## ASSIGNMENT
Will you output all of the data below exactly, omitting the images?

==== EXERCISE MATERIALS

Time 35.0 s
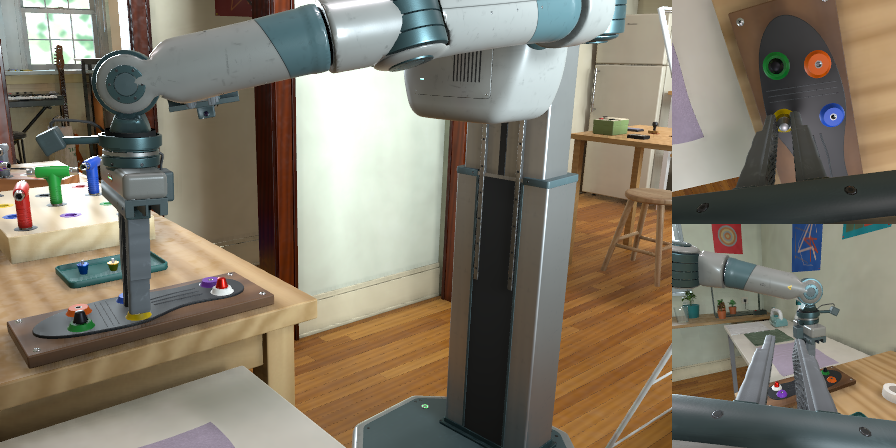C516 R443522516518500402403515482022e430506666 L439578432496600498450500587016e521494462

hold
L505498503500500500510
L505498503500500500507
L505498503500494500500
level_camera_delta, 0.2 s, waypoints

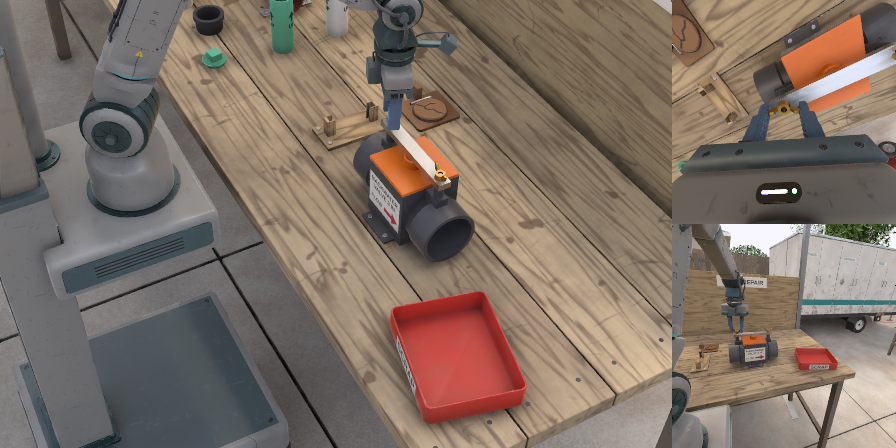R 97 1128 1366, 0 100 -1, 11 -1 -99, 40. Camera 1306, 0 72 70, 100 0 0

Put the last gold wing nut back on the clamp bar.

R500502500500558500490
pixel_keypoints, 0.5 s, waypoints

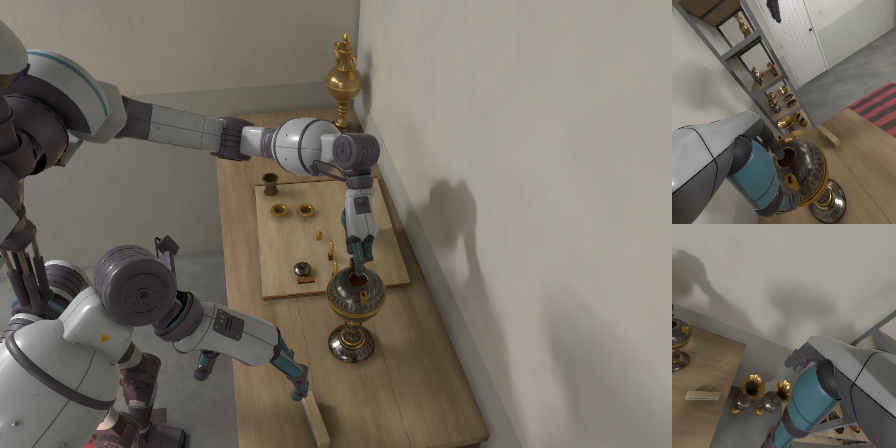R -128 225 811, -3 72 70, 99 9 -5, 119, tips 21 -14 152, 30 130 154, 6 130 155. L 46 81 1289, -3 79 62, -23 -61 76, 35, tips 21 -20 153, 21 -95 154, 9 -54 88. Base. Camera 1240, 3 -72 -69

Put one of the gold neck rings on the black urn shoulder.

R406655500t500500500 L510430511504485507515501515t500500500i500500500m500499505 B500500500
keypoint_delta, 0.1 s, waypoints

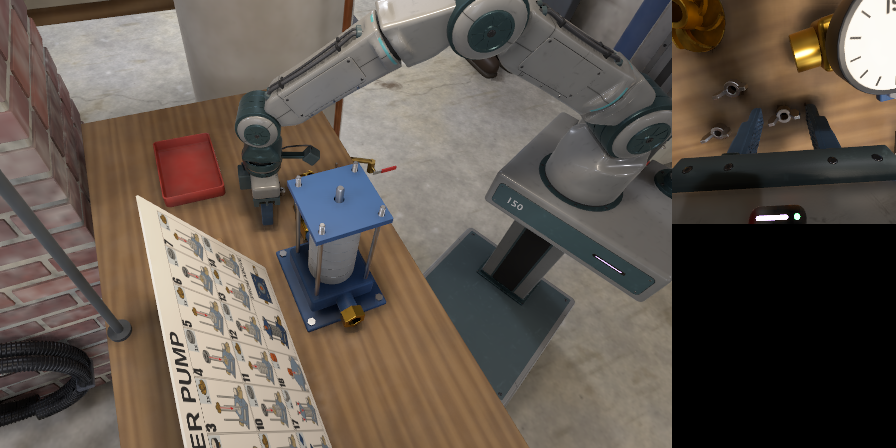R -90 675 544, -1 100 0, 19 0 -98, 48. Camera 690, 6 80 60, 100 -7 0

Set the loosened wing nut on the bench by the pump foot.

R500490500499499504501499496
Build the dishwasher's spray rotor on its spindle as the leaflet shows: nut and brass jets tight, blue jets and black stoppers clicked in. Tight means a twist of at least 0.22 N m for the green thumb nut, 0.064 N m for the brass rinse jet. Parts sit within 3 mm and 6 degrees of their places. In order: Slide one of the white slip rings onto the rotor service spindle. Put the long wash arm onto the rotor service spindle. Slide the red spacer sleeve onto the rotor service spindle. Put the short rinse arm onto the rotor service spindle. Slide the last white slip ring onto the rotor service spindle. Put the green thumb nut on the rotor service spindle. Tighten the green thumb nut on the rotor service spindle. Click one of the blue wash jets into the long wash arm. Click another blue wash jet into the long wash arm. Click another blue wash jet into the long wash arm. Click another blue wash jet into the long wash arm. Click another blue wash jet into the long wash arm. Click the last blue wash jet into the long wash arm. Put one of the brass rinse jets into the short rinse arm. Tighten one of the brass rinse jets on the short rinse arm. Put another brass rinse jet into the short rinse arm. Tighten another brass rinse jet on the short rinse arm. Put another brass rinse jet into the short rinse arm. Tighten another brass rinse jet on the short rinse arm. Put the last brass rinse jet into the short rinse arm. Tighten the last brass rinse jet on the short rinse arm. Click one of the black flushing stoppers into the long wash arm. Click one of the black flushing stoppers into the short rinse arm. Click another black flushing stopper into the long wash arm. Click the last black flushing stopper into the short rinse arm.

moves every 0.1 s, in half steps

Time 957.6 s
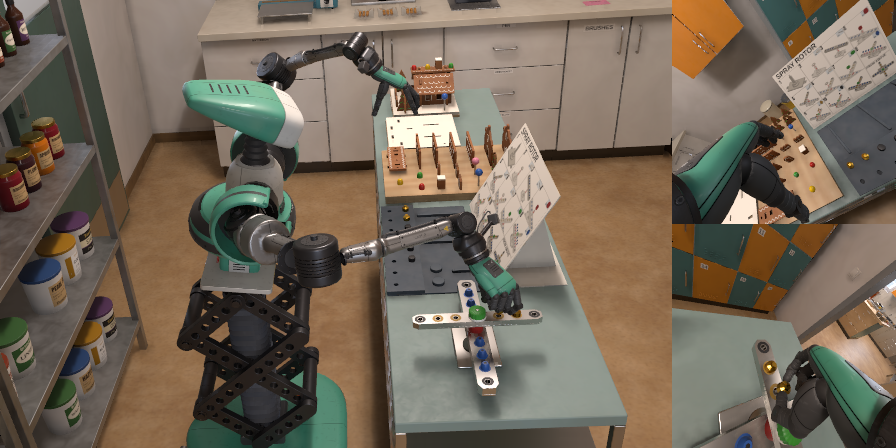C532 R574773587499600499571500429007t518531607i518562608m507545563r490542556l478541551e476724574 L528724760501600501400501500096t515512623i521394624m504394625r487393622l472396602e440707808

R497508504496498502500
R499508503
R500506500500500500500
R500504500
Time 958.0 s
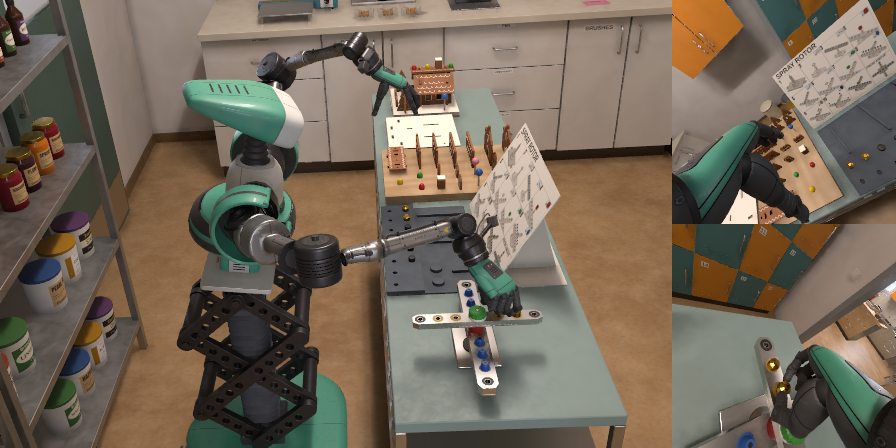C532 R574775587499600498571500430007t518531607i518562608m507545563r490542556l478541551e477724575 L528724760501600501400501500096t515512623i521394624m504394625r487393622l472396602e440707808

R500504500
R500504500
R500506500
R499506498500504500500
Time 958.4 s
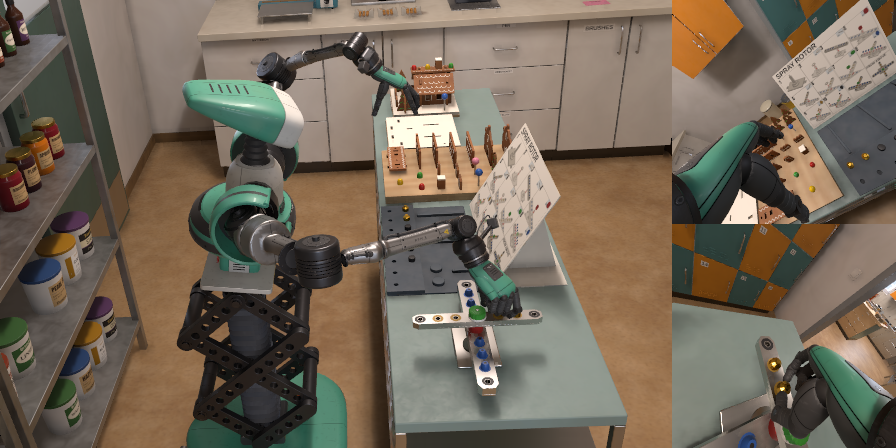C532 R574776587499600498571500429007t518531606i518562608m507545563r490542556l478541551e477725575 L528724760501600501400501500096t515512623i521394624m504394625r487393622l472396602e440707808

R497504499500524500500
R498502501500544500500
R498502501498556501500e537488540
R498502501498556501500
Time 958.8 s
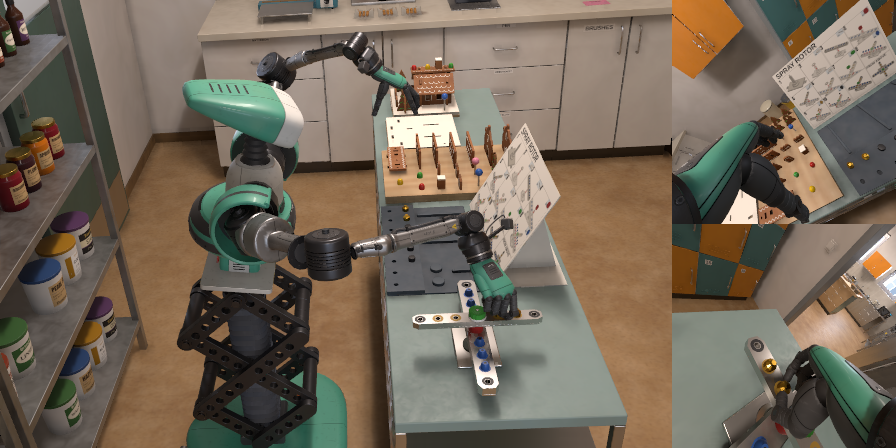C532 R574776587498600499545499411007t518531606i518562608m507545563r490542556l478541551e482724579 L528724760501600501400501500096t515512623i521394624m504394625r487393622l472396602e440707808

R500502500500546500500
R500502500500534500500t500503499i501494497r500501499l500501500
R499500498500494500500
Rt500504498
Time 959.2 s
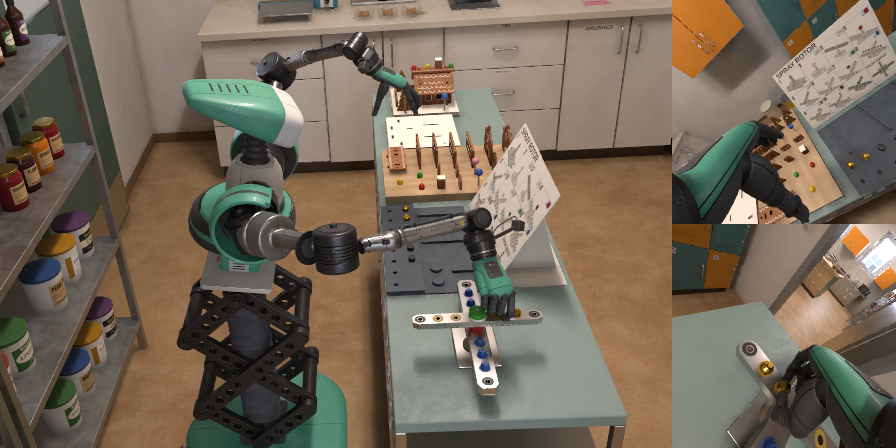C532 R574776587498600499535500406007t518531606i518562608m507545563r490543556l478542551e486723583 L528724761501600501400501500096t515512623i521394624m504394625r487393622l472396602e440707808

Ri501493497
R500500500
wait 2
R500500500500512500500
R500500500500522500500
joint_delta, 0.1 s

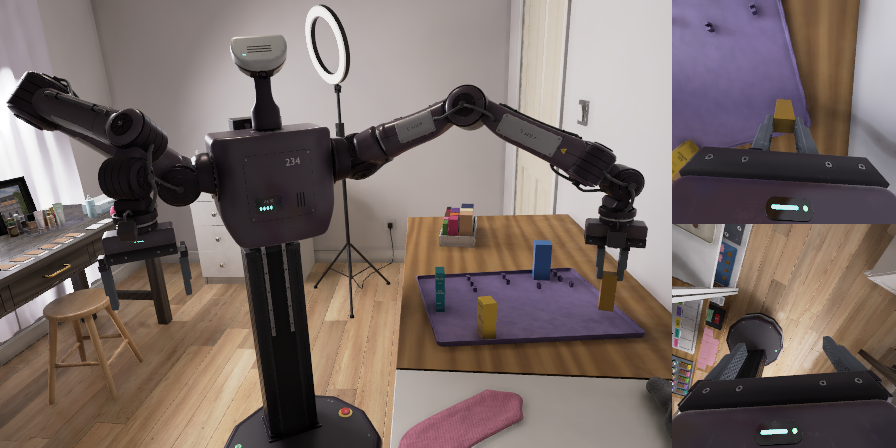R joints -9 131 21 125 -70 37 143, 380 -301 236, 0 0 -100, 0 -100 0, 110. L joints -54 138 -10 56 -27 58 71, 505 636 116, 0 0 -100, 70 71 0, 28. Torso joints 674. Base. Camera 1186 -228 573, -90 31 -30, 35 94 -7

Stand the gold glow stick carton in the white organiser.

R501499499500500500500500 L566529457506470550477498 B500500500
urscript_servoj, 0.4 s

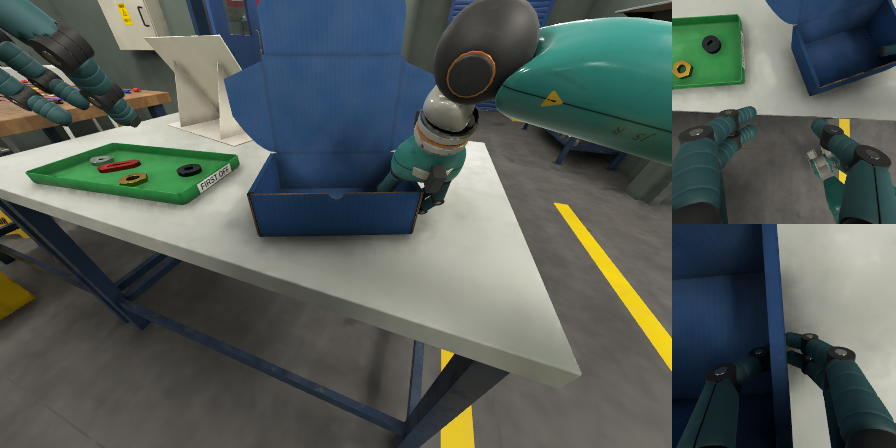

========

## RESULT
Time 35.0 s
C516 R443522516518500402403515482022e430506666 L439578432496600498450500587016e521494462

hold
L505498503500500500510
L505498503500500500507
L505498503500494500500
level_camera_delta, 0.2 s, waypoints

R 97 1128 1366, 0 100 -1, 11 -1 -99, 40. Camera 1306, 0 72 70, 100 0 0

Put the last gold wing nut back on the clamp bar.

R500502500500558500490
pixel_keypoints, 0.5 s, waypoints

R -128 225 811, -3 72 70, 99 9 -5, 119, tips 21 -14 152, 30 130 154, 6 130 155. L 46 81 1289, -3 79 62, -23 -61 76, 35, tips 21 -20 153, 21 -95 154, 9 -54 88. Base. Camera 1240, 3 -72 -69

Put one of the gold neck rings on the black urn shoulder.

R406655500t500500500 L510430511504485507515501515t500500500i500500500m500499505 B500500500
keypoint_delta, 0.1 s, waypoints

R -90 675 544, -1 100 0, 19 0 -98, 48. Camera 690, 6 80 60, 100 -7 0

Set the loosened wing nut on the bench by the pump foot.

R500490500499499504501499496
Build the dishwasher's spray rotor on its spindle as the leaflet shows: nut and brass jets tight, blue jets and black stoppers clicked in. Tight means a twist of at least 0.22 N m for the green thumb nut, 0.064 N m for the brass rinse jet. Parts sit within 3 mm and 6 degrees of their places. In order: Slide one of the white slip rings onto the rotor service spindle. Put the long wash arm onto the rotor service spindle. Slide the red spacer sleeve onto the rotor service spindle. Put the short rinse arm onto the rotor service spindle. Slide the last white slip ring onto the rotor service spindle. Put the green thumb nut on the rotor service spindle. Tighten the green thumb nut on the rotor service spindle. Click one of the blue wash jets into the long wash arm. Click another blue wash jet into the long wash arm. Click another blue wash jet into the long wash arm. Click another blue wash jet into the long wash arm. Click another blue wash jet into the long wash arm. Click the last blue wash jet into the long wash arm. Put one of the brass rinse jets into the short rinse arm. Tighten one of the brass rinse jets on the short rinse arm. Put another brass rinse jet into the short rinse arm. Tighten another brass rinse jet on the short rinse arm. Put another brass rinse jet into the short rinse arm. Tighten another brass rinse jet on the short rinse arm. Put the last brass rinse jet into the short rinse arm. Tighten the last brass rinse jet on the short rinse arm. Click one of the black flushing stoppers into the long wash arm. Click one of the black flushing stoppers into the short rinse arm. Click another black flushing stopper into the long wash arm. Click the last black flushing stopper into the short rinse arm.

moves every 0.1 s, in half steps

Time 957.6 s
C532 R574773587499600499571500429007t518531607i518562608m507545563r490542556l478541551e476724574 L528724760501600501400501500096t515512623i521394624m504394625r487393622l472396602e440707808

R497508504496498502500
R499508503
R500506500500500500500
R500504500
Time 958.0 s
C532 R574775587499600498571500430007t518531607i518562608m507545563r490542556l478541551e477724575 L528724760501600501400501500096t515512623i521394624m504394625r487393622l472396602e440707808

R500504500
R500504500
R500506500
R499506498500504500500
Time 958.4 s
C532 R574776587499600498571500429007t518531606i518562608m507545563r490542556l478541551e477725575 L528724760501600501400501500096t515512623i521394624m504394625r487393622l472396602e440707808

R497504499500524500500
R498502501500544500500
R498502501498556501500e537488540
R498502501498556501500
Time 958.8 s
C532 R574776587498600499545499411007t518531606i518562608m507545563r490542556l478541551e482724579 L528724760501600501400501500096t515512623i521394624m504394625r487393622l472396602e440707808

R500502500500546500500
R500502500500534500500t500503499i501494497r500501499l500501500
R499500498500494500500
Rt500504498
Time 959.2 s
C532 R574776587498600499535500406007t518531606i518562608m507545563r490543556l478542551e486723583 L528724761501600501400501500096t515512623i521394624m504394625r487393622l472396602e440707808

Ri501493497
R500500500
wait 2
R500500500500512500500
R500500500500522500500
joint_delta, 0.1 s

R joints -9 131 21 125 -70 37 143, 380 -301 236, 0 0 -100, 0 -100 0, 110. L joints -54 138 -10 56 -27 58 71, 505 636 116, 0 0 -100, 70 71 0, 28. Torso joints 674. Base. Camera 1186 -228 573, -90 31 -30, 35 94 -7

Stand the gold glow stick carton in the white organiser.

R501499499500500500500500 L566529457506470550477498 B500500500
urscript_servoj, 0.4 s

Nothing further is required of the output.